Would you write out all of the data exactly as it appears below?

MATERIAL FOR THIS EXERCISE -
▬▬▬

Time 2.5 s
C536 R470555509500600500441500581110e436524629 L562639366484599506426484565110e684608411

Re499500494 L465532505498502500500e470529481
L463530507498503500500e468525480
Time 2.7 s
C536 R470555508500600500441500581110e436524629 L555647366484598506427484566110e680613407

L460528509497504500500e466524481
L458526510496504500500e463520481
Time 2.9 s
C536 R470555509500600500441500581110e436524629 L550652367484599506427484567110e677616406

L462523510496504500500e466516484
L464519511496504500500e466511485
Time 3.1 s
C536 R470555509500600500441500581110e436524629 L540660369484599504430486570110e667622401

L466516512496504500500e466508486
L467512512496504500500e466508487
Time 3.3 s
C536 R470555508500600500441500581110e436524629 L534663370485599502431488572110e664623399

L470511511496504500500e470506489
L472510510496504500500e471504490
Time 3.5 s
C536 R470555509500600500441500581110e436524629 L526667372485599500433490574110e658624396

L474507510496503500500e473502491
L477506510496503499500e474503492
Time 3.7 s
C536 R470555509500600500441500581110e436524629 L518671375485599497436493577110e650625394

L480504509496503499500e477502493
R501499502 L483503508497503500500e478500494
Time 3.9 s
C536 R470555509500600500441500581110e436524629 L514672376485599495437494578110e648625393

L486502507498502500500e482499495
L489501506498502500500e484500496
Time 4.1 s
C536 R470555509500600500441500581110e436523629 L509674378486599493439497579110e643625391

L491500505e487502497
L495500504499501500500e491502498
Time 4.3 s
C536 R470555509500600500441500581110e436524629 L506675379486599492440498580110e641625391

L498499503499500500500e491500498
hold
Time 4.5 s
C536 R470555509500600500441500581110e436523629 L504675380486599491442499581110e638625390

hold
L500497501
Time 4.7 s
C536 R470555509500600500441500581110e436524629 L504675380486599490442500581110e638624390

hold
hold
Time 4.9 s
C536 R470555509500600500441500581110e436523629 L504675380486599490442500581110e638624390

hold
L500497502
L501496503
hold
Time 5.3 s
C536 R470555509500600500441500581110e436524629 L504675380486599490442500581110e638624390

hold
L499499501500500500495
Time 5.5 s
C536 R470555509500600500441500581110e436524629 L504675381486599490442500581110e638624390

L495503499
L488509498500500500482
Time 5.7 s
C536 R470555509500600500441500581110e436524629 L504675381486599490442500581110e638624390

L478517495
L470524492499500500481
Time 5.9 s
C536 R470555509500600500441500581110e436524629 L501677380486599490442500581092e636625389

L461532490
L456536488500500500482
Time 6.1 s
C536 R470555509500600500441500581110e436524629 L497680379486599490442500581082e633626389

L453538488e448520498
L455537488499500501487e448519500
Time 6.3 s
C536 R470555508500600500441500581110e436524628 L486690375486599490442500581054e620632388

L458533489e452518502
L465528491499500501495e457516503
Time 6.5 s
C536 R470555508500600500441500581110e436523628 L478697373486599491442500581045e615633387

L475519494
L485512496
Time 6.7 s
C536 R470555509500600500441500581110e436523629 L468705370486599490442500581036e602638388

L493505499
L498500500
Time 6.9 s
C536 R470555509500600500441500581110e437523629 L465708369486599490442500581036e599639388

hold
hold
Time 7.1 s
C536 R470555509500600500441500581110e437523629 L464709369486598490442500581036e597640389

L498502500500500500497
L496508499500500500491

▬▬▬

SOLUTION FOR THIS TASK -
Time 2.5 s
C536 R470555509500600500441500581110e436524629 L562639366484599506426484565110e684608411

Re499500494 L465532505498502500500e470529481
L463530507498503500500e468525480
Time 2.7 s
C536 R470555508500600500441500581110e436524629 L555647366484598506427484566110e680613407

L460528509497504500500e466524481
L458526510496504500500e463520481
Time 2.9 s
C536 R470555509500600500441500581110e436524629 L550652367484599506427484567110e677616406

L462523510496504500500e466516484
L464519511496504500500e466511485
Time 3.1 s
C536 R470555509500600500441500581110e436524629 L540660369484599504430486570110e667622401

L466516512496504500500e466508486
L467512512496504500500e466508487
Time 3.3 s
C536 R470555508500600500441500581110e436524629 L534663370485599502431488572110e664623399

L470511511496504500500e470506489
L472510510496504500500e471504490
Time 3.5 s
C536 R470555509500600500441500581110e436524629 L526667372485599500433490574110e658624396

L474507510496503500500e473502491
L477506510496503499500e474503492
Time 3.7 s
C536 R470555509500600500441500581110e436524629 L518671375485599497436493577110e650625394

L480504509496503499500e477502493
R501499502 L483503508497503500500e478500494
Time 3.9 s
C536 R470555509500600500441500581110e436524629 L514672376485599495437494578110e648625393

L486502507498502500500e482499495
L489501506498502500500e484500496
Time 4.1 s
C536 R470555509500600500441500581110e436523629 L509674378486599493439497579110e643625391

L491500505e487502497
L495500504499501500500e491502498
Time 4.3 s
C536 R470555509500600500441500581110e436524629 L506675379486599492440498580110e641625391

L498499503499500500500e491500498
hold
Time 4.5 s
C536 R470555509500600500441500581110e436523629 L504675380486599491442499581110e638625390

hold
L500497501
Time 4.7 s
C536 R470555509500600500441500581110e436524629 L504675380486599490442500581110e638624390

hold
hold
Time 4.9 s
C536 R470555509500600500441500581110e436523629 L504675380486599490442500581110e638624390

hold
L500497502
L501496503
hold
Time 5.3 s
C536 R470555509500600500441500581110e436524629 L504675380486599490442500581110e638624390

hold
L499499501500500500495
Time 5.5 s
C536 R470555509500600500441500581110e436524629 L504675381486599490442500581110e638624390

L495503499
L488509498500500500482
Time 5.7 s
C536 R470555509500600500441500581110e436524629 L504675381486599490442500581110e638624390

L478517495
L470524492499500500481
Time 5.9 s
C536 R470555509500600500441500581110e436524629 L501677380486599490442500581092e636625389

L461532490
L456536488500500500482
Time 6.1 s
C536 R470555509500600500441500581110e436524629 L497680379486599490442500581082e633626389

L453538488e448520498
L455537488499500501487e448519500
Time 6.3 s
C536 R470555508500600500441500581110e436524628 L486690375486599490442500581054e620632388

L458533489e452518502
L465528491499500501495e457516503
Time 6.5 s
C536 R470555508500600500441500581110e436523628 L478697373486599491442500581045e615633387

L475519494
L485512496
Time 6.7 s
C536 R470555509500600500441500581110e436523629 L468705370486599490442500581036e602638388

L493505499
L498500500
Time 6.9 s
C536 R470555509500600500441500581110e437523629 L465708369486599490442500581036e599639388

hold
hold
Time 7.1 s
C536 R470555509500600500441500581110e437523629 L464709369486598490442500581036e597640389

L498502500500500500497
L496508499500500500491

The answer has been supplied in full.